Ryan leaned down over the old man's shoulders. "Come on, Doc."

"What?"

"You were saying about what you thought the bastard gateway might have been."

"I was?"

"You were."

"By the three Kennedys, but my head feels as though some knave's been dancing a polka inside it. I fear I can recall nothing of what I was saying. Do forgive me, Ryan."

"Sure, Doc."

It was something else to keep on the mental back burner. There'd been something about that dark blue gateway that had been like nothing on Earth.

"Like nothing on Earth," Ryan muttered to himself.

* * *

The main power plant for the redoubt was only running at about half supply. From the cracks in the concrete walls it was obvious there'd been a lot of seismic movements from the nuking, and well over half of the lights in the fortress had malfunctioned. The heating was barely enough to hold off the chill outside.

Unlike some of the other redoubts that Ryan and his party had encountered, this one in upper New York State was in excellent condition, well preserved and swept clean. Most of the main storage areas were empty, as though there'd been sufficient warning to evacuate them.

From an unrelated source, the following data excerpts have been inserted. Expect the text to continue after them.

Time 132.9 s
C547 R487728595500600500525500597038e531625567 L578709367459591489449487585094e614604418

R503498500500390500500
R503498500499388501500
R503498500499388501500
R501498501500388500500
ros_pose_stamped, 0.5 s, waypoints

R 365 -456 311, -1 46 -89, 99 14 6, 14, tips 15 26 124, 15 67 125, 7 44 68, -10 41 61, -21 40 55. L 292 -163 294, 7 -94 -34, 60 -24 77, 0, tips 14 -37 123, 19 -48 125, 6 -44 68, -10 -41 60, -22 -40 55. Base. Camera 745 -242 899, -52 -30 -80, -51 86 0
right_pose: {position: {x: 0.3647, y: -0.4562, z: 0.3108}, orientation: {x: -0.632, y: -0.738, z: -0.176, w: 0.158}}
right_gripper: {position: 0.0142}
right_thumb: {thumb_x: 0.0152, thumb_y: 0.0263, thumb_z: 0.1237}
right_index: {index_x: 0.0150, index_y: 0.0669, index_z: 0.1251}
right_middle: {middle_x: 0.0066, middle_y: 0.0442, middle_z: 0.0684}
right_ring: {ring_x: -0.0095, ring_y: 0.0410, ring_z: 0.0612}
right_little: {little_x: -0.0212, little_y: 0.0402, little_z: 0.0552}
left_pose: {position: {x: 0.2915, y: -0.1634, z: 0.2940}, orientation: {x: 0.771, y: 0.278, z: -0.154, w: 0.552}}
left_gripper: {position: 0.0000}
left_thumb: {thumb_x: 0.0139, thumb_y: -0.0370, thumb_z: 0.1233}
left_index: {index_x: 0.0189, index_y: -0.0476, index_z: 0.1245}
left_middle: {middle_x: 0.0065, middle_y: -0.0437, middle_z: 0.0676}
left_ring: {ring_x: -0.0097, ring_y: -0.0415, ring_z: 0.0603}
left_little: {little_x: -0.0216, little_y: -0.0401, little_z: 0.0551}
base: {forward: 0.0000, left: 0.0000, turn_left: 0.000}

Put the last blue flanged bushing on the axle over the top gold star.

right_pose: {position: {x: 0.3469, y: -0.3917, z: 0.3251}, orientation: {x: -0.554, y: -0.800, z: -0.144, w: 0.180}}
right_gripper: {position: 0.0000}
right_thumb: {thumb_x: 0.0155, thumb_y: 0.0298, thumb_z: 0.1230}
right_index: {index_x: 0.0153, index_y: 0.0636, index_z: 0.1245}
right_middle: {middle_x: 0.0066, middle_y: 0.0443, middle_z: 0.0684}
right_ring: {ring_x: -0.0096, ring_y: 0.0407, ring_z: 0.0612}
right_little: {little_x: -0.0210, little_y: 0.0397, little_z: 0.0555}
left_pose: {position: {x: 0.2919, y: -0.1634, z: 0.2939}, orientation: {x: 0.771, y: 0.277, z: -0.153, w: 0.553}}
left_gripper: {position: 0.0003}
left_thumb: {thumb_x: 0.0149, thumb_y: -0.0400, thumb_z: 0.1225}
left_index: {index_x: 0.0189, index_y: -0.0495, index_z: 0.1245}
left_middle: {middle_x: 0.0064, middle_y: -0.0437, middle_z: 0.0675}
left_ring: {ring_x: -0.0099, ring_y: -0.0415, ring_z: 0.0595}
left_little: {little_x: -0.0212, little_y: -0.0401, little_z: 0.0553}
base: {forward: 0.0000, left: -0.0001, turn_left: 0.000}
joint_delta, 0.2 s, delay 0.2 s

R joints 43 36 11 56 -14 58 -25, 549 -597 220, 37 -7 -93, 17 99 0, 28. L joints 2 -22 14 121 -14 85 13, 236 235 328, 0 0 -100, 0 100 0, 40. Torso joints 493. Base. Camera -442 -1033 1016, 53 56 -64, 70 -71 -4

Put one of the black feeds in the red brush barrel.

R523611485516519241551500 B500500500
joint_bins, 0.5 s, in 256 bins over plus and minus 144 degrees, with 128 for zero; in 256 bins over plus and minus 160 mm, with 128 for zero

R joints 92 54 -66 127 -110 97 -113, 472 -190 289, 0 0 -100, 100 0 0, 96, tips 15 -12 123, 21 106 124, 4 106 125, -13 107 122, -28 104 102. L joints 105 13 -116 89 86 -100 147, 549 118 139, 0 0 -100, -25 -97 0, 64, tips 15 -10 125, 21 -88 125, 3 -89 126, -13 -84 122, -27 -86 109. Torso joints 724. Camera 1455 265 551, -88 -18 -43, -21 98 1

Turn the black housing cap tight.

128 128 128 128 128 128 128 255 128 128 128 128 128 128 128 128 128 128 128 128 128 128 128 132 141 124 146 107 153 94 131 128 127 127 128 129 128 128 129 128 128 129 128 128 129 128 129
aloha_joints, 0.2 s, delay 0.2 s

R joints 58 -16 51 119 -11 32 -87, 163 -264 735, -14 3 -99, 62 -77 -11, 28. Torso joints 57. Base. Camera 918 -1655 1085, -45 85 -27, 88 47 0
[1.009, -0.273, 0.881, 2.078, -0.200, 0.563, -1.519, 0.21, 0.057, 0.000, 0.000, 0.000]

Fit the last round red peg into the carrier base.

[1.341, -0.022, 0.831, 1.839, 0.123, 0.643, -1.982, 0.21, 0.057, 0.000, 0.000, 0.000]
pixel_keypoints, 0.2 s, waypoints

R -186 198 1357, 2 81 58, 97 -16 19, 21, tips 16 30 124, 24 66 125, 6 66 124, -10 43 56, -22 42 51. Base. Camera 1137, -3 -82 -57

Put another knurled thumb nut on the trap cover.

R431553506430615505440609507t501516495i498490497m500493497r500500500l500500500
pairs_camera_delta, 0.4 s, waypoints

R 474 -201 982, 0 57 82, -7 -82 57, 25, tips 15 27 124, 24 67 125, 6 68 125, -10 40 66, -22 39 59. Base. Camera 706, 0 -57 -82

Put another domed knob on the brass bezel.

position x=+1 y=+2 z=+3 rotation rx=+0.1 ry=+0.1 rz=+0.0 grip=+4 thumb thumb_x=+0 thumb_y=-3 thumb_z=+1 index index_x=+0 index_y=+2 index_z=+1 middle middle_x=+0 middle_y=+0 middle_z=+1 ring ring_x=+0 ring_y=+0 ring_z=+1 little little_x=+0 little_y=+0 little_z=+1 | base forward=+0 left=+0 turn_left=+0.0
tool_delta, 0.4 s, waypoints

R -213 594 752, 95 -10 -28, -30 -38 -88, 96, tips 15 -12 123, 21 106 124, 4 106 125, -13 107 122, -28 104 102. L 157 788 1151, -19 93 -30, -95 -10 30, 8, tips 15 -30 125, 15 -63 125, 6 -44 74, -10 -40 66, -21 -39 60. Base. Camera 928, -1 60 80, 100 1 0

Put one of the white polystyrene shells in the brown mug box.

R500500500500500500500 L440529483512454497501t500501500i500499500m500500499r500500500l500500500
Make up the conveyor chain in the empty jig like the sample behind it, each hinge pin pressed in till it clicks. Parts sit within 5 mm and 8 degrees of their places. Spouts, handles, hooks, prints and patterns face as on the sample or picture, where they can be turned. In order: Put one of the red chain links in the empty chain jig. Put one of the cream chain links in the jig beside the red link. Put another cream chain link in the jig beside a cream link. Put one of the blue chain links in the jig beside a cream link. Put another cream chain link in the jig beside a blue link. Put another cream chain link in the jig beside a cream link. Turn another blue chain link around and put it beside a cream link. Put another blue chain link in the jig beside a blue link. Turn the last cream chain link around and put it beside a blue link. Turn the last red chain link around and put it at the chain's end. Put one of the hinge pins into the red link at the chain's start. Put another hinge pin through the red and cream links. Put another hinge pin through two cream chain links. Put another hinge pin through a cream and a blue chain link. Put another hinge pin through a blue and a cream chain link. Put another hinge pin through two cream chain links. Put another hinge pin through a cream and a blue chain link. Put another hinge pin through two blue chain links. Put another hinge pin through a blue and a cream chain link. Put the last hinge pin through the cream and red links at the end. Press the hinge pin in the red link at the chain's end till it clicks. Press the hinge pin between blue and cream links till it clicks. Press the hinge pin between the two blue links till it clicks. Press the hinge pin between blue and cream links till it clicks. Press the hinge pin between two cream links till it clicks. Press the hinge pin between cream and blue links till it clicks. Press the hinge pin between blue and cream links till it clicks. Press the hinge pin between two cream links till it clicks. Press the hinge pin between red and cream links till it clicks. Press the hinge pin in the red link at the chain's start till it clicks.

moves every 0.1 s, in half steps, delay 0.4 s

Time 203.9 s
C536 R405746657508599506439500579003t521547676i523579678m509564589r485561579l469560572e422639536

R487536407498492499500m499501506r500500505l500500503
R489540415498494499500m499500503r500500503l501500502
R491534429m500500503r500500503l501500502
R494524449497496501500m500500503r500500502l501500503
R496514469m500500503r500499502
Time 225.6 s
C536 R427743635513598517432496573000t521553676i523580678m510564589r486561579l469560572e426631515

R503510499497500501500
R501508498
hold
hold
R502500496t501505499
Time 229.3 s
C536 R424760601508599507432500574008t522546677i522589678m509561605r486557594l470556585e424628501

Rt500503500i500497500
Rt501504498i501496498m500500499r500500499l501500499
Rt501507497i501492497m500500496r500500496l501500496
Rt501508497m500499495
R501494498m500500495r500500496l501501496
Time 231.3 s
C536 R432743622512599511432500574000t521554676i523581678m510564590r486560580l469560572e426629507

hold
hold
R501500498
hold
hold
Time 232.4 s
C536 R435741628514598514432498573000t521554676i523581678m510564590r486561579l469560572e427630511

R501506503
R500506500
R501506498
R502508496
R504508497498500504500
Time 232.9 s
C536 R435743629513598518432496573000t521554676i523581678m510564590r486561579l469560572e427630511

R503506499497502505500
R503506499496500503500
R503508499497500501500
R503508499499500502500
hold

While the others stayed together, recovering from the double mat-trans jump, Jak Lauren went off on his own, scavenging for food, weapons and anything that might be useful.

In the whole set of linked caverns, there were only a half-dozen sections that hadn't been emptied. Some held self-heats, some clothes. Only one of them had been used for armaments.

Between them the six companions had a varied range of weapons.

Ryan Cawdor was delighted to come across an opened case of ammunition for his G-12. Since they all traveled light, he was beginning to worry whether he might actually run out of the unusual caseless ammo for the lightweight, fifty-shot gray blaster. He also found magazines of fifteen rounds of 9 mm bullets for the SIG-Sauer P-226 handgun that he'd carried for years on his hip. It was complemented by an eighteen-inch steel panga, honed to razor sharpness.

J.B. Dix picked up some ammunition for his mini-Uzi but couldn't find anything for his handblaster, his trusty Steyr AUG 5.6 mm. Apart from his firearms, the Armorer was a walking arsenal. He still had some pieces of high-ex plas left, sewn into his clothes and hidden in his high-laced combat boots. There were a couple of thin-bladed flensing knives as well as the beautiful Tekna knife he'd found back in West Lowellton.

Krysty Wroth, in her knee-length fur coat, so deep black that it was almost blue, stocked up on bullets for her silvered Heckler & Koch P7A-13 handgun, slipping a couple of the 13-round mags into her pockets.

Lori scarcely ever used her blaster, a delicate little pearl-handled Walther PPK. Despite Ryan's warnings that it was only a toy gun and that you needed more than a .22 to stop a man, the tall teenager clung stubbornly to her pretty pistol.

Jak Lauren went to the opposite extreme, hefting a massive satin finish .357 Magnum that looked absurdly huge in his small fist. But that didn't stop him from making lethal use of the big blaster.

It wasn't very surprising that Doc Tanner wasn't able to find any ammunition for his own blaster, a gun that was almost as eccentric in appearance as the old man himself, and only a couple of years older. It was a twin-barreled Le Mat. The large barrel was bored out to take a single scattergun round, while the other barrel fired one of nine .36 caliber rounds. The Le Mat, providing it didn't burst, could be utterly devastating. Doc also carried an ebony walking stick with a silver lion's head on its top, which could be pulled apart to reveal a slim rapier blade.

In the depleted armory none of the six found themselves any new weapons.

The last guards who'd been on duty in the redoubt had left their blankets and bedding behind. The sheets had long rotted into dry flakes of powdery material, but the blankets remained, thick and dark brown, with the faded letters USFNY in one corner.